Pat's enough | 

Red-flag issues the GAA must confront to rescue our game

Everything from violent incidents on the field, the awful spectacle Gaelic football has evolved into, and my pet hate – the split season – all need to be addressed.

Adam Screeney of Offaly in action against Sam O'Farrell of Tipperary during the minor hurling final at Nowlan Park. Photo: Matt Browne/Sportsfile© SPORTSFILE

Seán O'Shea of Kerry was victim of the rule that doesn't allow senior play at under-20 level. Photo: Brendan Moran/Sportsfile© SPORTSFILE

Dublin goalkeeper Evan Comerford during the All-Ireland semi-final against Kerry. Photo: Piaras Ó Mídheach/Sportsfile© SPORTSFILE

24 July 2022; Seán O'Shea of Kerry in action against Liam Silke of Galway during the GAA Football All-Ireland Senior Championship Final match between Kerry and Galway at Croke Park in Dublin. Photo by Brendan Moran/Sportsfile© SPORTSFILE

11 July 2018; Larry Tompkins of Castlehaven, Photo by Brendan Moran/Sportsfile

Pat SpillaneSunday World

Recently I have been mulling over the major challenges facing the GAA.

There are so many I could write two columns and still leave some out.

Everything from violent incidents on the field, the awful spectacle Gaelic football has evolved into, and my pet hate – the split season – all need to be addressed.

Today I am examining some of these issues.

Split Season

This issue simply won’t go away. The shock decision of Sky to walk away from their TV deal with the GAA has brought it sharply into focus again.

Sky’s withdrawal is going to cost the GAA big time in terms of revenue. It is estimated their deal with the association was worth €11m a year.

There is no way the GAA will be able to recoup this amount from the new TV deal.

But it’s not just the loss of revenue. The season has become utterly lopsided.

Forty pc of all inter-county games – a total of 189 – were played in January and February this year.

Three quarters of all games were completed by the end of April, and 92 per cent were finished by the end of May.
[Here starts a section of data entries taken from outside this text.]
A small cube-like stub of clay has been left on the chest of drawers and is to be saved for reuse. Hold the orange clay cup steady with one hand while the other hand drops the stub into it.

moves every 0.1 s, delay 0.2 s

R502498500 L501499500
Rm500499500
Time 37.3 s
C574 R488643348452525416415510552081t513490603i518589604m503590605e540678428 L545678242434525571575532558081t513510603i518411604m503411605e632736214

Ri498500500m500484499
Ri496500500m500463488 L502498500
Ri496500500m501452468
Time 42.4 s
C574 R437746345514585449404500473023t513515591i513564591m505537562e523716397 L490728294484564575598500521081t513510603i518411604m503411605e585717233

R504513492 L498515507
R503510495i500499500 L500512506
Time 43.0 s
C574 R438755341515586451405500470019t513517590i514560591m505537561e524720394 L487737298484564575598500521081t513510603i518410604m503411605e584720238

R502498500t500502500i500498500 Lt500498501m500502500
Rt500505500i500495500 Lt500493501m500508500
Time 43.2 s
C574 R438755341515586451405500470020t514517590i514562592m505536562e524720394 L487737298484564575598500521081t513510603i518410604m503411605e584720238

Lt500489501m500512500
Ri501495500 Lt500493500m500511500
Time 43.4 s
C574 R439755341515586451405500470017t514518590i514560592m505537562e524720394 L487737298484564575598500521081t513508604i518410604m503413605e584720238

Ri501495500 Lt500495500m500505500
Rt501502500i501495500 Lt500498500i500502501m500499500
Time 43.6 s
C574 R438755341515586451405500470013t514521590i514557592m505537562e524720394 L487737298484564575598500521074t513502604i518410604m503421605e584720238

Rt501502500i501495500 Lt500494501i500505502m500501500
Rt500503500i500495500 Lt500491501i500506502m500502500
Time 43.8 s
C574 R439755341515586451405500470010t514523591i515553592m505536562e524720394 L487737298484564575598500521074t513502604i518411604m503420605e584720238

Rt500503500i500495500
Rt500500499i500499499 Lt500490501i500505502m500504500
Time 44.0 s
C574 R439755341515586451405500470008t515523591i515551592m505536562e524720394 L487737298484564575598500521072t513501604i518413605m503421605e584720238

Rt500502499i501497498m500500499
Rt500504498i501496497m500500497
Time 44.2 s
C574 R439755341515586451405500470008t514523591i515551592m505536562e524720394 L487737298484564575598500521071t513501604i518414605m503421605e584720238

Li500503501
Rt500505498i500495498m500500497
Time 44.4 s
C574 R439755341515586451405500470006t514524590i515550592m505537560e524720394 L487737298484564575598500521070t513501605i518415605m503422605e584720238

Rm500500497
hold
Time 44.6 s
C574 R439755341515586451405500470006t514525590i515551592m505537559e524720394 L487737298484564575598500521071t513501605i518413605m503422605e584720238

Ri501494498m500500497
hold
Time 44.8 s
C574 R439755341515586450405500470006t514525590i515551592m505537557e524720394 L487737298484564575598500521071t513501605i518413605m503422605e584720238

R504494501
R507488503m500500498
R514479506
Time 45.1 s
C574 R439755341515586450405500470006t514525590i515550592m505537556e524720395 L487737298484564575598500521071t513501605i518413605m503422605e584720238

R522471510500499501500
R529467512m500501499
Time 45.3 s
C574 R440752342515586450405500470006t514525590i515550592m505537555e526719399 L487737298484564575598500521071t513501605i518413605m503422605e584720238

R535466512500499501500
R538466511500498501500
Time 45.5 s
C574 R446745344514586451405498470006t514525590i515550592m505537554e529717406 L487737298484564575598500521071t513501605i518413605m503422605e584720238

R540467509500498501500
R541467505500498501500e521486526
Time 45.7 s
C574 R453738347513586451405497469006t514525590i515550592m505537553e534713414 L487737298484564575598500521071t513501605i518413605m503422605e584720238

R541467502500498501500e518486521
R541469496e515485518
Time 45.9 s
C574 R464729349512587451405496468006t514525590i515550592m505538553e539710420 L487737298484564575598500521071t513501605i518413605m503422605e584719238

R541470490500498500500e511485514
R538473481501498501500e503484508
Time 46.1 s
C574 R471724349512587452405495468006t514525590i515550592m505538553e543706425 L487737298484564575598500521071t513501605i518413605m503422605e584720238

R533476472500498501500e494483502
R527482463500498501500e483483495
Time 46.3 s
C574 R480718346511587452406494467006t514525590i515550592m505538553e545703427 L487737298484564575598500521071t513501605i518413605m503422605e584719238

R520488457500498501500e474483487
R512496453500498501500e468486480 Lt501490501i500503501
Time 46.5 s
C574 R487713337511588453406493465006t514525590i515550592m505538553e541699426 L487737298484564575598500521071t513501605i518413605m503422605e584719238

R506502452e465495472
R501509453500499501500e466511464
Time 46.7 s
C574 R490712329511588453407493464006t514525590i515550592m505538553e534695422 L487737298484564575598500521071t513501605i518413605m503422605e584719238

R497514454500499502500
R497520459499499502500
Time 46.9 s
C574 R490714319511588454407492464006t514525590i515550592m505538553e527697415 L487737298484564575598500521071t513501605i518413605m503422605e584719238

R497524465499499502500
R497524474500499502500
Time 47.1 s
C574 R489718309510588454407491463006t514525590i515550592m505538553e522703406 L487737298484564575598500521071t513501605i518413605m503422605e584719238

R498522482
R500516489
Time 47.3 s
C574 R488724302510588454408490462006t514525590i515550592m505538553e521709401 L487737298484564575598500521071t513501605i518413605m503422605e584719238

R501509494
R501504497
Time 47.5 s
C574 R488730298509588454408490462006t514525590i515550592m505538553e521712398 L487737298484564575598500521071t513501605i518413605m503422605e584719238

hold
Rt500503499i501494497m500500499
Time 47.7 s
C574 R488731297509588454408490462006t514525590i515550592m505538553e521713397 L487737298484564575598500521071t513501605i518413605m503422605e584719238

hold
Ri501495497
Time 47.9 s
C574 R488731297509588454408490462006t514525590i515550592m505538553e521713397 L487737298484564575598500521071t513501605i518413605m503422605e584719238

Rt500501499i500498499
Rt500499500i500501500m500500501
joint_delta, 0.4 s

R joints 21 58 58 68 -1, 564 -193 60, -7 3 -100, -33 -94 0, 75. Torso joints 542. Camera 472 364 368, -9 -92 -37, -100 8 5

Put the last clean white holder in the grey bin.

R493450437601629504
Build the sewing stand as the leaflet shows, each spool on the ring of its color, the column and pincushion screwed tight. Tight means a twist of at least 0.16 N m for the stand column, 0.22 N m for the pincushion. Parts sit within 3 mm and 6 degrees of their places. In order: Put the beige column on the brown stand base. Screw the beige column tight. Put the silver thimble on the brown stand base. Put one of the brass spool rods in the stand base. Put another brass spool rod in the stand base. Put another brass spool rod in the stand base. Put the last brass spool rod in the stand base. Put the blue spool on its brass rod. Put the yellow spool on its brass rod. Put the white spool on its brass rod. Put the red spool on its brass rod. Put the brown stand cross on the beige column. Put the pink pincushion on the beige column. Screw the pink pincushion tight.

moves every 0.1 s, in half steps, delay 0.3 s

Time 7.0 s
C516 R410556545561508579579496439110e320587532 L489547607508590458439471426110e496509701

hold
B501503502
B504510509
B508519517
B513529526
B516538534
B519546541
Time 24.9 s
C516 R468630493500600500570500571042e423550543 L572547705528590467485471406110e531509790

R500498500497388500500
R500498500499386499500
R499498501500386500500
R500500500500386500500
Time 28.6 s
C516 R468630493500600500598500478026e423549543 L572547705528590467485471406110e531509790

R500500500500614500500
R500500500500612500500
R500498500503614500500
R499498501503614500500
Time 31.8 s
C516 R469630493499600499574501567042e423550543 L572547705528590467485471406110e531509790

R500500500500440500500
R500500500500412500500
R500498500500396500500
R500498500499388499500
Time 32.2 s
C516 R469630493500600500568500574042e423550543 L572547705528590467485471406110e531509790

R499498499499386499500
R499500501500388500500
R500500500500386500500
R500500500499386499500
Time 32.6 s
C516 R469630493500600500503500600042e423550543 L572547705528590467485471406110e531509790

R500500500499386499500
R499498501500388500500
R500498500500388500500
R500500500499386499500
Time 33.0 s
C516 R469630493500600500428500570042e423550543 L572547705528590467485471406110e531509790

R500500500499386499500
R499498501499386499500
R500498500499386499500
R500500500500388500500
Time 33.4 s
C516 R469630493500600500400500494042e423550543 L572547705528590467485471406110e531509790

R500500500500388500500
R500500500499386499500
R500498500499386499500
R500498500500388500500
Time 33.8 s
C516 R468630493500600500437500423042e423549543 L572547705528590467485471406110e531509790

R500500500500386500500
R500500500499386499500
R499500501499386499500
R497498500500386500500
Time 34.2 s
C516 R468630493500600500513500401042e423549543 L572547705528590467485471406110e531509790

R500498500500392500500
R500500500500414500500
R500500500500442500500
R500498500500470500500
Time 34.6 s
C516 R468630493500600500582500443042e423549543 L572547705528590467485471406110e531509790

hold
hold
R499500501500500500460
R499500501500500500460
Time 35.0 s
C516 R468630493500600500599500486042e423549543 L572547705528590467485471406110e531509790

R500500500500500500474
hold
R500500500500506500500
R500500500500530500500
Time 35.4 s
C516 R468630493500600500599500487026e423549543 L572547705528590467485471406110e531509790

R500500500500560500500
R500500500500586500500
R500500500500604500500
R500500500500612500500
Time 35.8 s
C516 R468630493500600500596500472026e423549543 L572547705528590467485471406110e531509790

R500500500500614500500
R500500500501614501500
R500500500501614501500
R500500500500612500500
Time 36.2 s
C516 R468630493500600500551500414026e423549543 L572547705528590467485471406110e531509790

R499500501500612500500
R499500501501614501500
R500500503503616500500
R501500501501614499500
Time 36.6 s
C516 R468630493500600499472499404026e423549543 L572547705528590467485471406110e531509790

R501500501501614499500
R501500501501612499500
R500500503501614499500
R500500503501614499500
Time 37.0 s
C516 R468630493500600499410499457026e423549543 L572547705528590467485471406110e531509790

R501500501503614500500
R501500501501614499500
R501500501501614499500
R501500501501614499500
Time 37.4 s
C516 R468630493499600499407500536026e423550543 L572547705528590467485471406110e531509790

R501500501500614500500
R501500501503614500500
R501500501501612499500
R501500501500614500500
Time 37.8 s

There were just 38 games played at the height of summer in June and July.

Theoretically, the split season is a good idea – but completing the All-Ireland series by the end of July is a step too far.

By now I think people know my views on the split season.

As I have repeatedly written, taking our two top products – inter-county football and hurling – out of the shop window just allows rival sports to fill the vacuum.

I don’t accept the GAA’s rationale on the issue. It strikes me that they are stuck in a time warp. They want to return to Charles Kickham’s notion of honouring the little village, ie the club.

Don’t get me wrong. I love my club and clubs play a crucial role in the GAA.

But all sports have an elite class. It is what drives the organisation’s profile, and generates the bulk of the revenue.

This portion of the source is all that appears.